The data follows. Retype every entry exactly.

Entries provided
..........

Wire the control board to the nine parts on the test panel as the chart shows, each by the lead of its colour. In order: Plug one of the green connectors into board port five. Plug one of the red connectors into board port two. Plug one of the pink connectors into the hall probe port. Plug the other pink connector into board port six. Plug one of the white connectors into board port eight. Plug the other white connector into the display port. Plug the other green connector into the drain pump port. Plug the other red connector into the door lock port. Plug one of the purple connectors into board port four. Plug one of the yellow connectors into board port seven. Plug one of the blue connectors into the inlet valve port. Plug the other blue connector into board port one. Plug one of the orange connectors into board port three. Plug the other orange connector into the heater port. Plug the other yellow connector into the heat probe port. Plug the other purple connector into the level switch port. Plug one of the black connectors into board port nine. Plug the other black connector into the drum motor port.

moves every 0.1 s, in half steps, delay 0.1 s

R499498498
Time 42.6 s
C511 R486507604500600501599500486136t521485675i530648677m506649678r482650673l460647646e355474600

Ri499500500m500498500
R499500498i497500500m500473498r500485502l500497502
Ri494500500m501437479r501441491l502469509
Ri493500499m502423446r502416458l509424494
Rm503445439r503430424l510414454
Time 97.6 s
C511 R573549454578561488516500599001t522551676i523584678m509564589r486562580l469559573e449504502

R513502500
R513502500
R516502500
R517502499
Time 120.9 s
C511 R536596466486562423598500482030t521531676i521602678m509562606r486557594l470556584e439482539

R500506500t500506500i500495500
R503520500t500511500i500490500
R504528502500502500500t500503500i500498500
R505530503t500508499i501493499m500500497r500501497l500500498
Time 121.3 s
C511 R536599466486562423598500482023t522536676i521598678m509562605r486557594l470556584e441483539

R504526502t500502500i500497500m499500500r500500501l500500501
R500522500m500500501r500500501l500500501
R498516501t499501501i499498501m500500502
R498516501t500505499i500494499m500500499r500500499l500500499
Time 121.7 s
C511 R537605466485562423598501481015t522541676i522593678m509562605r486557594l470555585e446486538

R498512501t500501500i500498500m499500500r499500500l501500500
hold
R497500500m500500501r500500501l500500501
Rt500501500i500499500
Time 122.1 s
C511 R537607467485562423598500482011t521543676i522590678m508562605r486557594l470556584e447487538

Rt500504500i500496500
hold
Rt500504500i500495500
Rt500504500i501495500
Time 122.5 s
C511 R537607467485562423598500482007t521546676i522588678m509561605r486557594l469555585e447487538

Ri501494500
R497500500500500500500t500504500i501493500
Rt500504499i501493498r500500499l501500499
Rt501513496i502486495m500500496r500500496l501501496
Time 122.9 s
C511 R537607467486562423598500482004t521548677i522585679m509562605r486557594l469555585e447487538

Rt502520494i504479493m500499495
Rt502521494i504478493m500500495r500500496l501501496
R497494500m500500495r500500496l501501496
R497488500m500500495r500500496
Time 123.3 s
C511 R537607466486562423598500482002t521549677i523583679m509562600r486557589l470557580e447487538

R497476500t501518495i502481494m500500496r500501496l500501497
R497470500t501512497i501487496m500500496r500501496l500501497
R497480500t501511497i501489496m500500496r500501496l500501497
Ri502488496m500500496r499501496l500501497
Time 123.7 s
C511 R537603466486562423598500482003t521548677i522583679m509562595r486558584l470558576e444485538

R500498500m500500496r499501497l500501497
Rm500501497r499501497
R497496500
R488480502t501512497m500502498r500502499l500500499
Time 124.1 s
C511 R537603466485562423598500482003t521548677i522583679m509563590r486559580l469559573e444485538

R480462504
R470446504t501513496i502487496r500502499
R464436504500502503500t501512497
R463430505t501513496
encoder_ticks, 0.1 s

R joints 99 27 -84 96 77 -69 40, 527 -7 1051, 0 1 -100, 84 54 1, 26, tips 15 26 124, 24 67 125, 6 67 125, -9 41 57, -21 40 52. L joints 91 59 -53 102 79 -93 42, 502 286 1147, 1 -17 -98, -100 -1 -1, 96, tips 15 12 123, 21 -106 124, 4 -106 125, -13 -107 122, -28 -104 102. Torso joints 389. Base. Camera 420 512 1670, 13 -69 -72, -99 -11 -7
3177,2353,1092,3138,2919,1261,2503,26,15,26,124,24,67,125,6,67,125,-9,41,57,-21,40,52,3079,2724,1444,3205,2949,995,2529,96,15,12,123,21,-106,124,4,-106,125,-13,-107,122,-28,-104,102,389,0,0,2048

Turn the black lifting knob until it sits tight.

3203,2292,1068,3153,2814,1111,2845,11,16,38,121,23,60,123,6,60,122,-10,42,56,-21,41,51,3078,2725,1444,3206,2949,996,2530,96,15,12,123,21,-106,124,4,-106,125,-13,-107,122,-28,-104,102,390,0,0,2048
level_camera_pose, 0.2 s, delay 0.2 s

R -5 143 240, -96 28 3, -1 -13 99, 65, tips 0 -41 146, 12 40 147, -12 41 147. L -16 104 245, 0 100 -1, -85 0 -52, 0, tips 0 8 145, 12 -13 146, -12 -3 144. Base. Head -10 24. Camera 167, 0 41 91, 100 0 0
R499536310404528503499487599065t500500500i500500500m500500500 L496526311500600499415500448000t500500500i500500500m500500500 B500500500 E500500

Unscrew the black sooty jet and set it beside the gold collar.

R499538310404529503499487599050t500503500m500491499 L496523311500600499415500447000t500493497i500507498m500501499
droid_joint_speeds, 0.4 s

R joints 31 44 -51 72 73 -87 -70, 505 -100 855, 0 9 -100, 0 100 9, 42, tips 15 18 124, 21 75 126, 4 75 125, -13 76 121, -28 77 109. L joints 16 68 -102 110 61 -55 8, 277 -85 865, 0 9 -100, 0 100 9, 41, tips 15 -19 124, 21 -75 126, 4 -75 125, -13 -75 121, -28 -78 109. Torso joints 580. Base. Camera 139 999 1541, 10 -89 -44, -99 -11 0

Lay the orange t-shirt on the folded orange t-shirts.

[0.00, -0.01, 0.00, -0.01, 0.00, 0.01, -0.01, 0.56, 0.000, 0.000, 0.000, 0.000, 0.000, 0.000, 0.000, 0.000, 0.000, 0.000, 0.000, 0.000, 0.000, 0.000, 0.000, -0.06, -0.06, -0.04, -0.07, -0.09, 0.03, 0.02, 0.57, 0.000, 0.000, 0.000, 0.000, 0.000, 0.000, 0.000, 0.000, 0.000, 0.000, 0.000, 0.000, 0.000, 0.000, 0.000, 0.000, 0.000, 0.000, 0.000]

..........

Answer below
Wire the control board to the nine parts on the test panel as the chart shows, each by the lead of its colour. In order: Plug one of the green connectors into board port five. Plug one of the red connectors into board port two. Plug one of the pink connectors into the hall probe port. Plug the other pink connector into board port six. Plug one of the white connectors into board port eight. Plug the other white connector into the display port. Plug the other green connector into the drain pump port. Plug the other red connector into the door lock port. Plug one of the purple connectors into board port four. Plug one of the yellow connectors into board port seven. Plug one of the blue connectors into the inlet valve port. Plug the other blue connector into board port one. Plug one of the orange connectors into board port three. Plug the other orange connector into the heater port. Plug the other yellow connector into the heat probe port. Plug the other purple connector into the level switch port. Plug one of the black connectors into board port nine. Plug the other black connector into the drum motor port.

moves every 0.1 s, in half steps, delay 0.1 s

R499498498
Time 42.6 s
C511 R486507604500600501599500486136t521485675i530648677m506649678r482650673l460647646e355474600

Ri499500500m500498500
R499500498i497500500m500473498r500485502l500497502
Ri494500500m501437479r501441491l502469509
Ri493500499m502423446r502416458l509424494
Rm503445439r503430424l510414454
Time 97.6 s
C511 R573549454578561488516500599001t522551676i523584678m509564589r486562580l469559573e449504502

R513502500
R513502500
R516502500
R517502499
Time 120.9 s
C511 R536596466486562423598500482030t521531676i521602678m509562606r486557594l470556584e439482539

R500506500t500506500i500495500
R503520500t500511500i500490500
R504528502500502500500t500503500i500498500
R505530503t500508499i501493499m500500497r500501497l500500498
Time 121.3 s
C511 R536599466486562423598500482023t522536676i521598678m509562605r486557594l470556584e441483539

R504526502t500502500i500497500m499500500r500500501l500500501
R500522500m500500501r500500501l500500501
R498516501t499501501i499498501m500500502
R498516501t500505499i500494499m500500499r500500499l500500499
Time 121.7 s
C511 R537605466485562423598501481015t522541676i522593678m509562605r486557594l470555585e446486538

R498512501t500501500i500498500m499500500r499500500l501500500
hold
R497500500m500500501r500500501l500500501
Rt500501500i500499500
Time 122.1 s
C511 R537607467485562423598500482011t521543676i522590678m508562605r486557594l470556584e447487538

Rt500504500i500496500
hold
Rt500504500i500495500
Rt500504500i501495500
Time 122.5 s
C511 R537607467485562423598500482007t521546676i522588678m509561605r486557594l469555585e447487538

Ri501494500
R497500500500500500500t500504500i501493500
Rt500504499i501493498r500500499l501500499
Rt501513496i502486495m500500496r500500496l501501496
Time 122.9 s
C511 R537607467486562423598500482004t521548677i522585679m509562605r486557594l469555585e447487538

Rt502520494i504479493m500499495
Rt502521494i504478493m500500495r500500496l501501496
R497494500m500500495r500500496l501501496
R497488500m500500495r500500496
Time 123.3 s
C511 R537607466486562423598500482002t521549677i523583679m509562600r486557589l470557580e447487538

R497476500t501518495i502481494m500500496r500501496l500501497
R497470500t501512497i501487496m500500496r500501496l500501497
R497480500t501511497i501489496m500500496r500501496l500501497
Ri502488496m500500496r499501496l500501497
Time 123.7 s
C511 R537603466486562423598500482003t521548677i522583679m509562595r486558584l470558576e444485538

R500498500m500500496r499501497l500501497
Rm500501497r499501497
R497496500
R488480502t501512497m500502498r500502499l500500499
Time 124.1 s
C511 R537603466485562423598500482003t521548677i522583679m509563590r486559580l469559573e444485538

R480462504
R470446504t501513496i502487496r500502499
R464436504500502503500t501512497
R463430505t501513496
encoder_ticks, 0.1 s

R joints 99 27 -84 96 77 -69 40, 527 -7 1051, 0 1 -100, 84 54 1, 26, tips 15 26 124, 24 67 125, 6 67 125, -9 41 57, -21 40 52. L joints 91 59 -53 102 79 -93 42, 502 286 1147, 1 -17 -98, -100 -1 -1, 96, tips 15 12 123, 21 -106 124, 4 -106 125, -13 -107 122, -28 -104 102. Torso joints 389. Base. Camera 420 512 1670, 13 -69 -72, -99 -11 -7
3177,2353,1092,3138,2919,1261,2503,26,15,26,124,24,67,125,6,67,125,-9,41,57,-21,40,52,3079,2724,1444,3205,2949,995,2529,96,15,12,123,21,-106,124,4,-106,125,-13,-107,122,-28,-104,102,389,0,0,2048

Turn the black lifting knob until it sits tight.

3203,2292,1068,3153,2814,1111,2845,11,16,38,121,23,60,123,6,60,122,-10,42,56,-21,41,51,3078,2725,1444,3206,2949,996,2530,96,15,12,123,21,-106,124,4,-106,125,-13,-107,122,-28,-104,102,390,0,0,2048
level_camera_pose, 0.2 s, delay 0.2 s

R -5 143 240, -96 28 3, -1 -13 99, 65, tips 0 -41 146, 12 40 147, -12 41 147. L -16 104 245, 0 100 -1, -85 0 -52, 0, tips 0 8 145, 12 -13 146, -12 -3 144. Base. Head -10 24. Camera 167, 0 41 91, 100 0 0
R499536310404528503499487599065t500500500i500500500m500500500 L496526311500600499415500448000t500500500i500500500m500500500 B500500500 E500500

Unscrew the black sooty jet and set it beside the gold collar.

R499538310404529503499487599050t500503500m500491499 L496523311500600499415500447000t500493497i500507498m500501499
droid_joint_speeds, 0.4 s

R joints 31 44 -51 72 73 -87 -70, 505 -100 855, 0 9 -100, 0 100 9, 42, tips 15 18 124, 21 75 126, 4 75 125, -13 76 121, -28 77 109. L joints 16 68 -102 110 61 -55 8, 277 -85 865, 0 9 -100, 0 100 9, 41, tips 15 -19 124, 21 -75 126, 4 -75 125, -13 -75 121, -28 -78 109. Torso joints 580. Base. Camera 139 999 1541, 10 -89 -44, -99 -11 0

Lay the orange t-shirt on the folded orange t-shirts.

[0.00, -0.01, 0.00, -0.01, 0.00, 0.01, -0.01, 0.56, 0.000, 0.000, 0.000, 0.000, 0.000, 0.000, 0.000, 0.000, 0.000, 0.000, 0.000, 0.000, 0.000, 0.000, 0.000, -0.06, -0.06, -0.04, -0.07, -0.09, 0.03, 0.02, 0.57, 0.000, 0.000, 0.000, 0.000, 0.000, 0.000, 0.000, 0.000, 0.000, 0.000, 0.000, 0.000, 0.000, 0.000, 0.000, 0.000, 0.000, 0.000, 0.000]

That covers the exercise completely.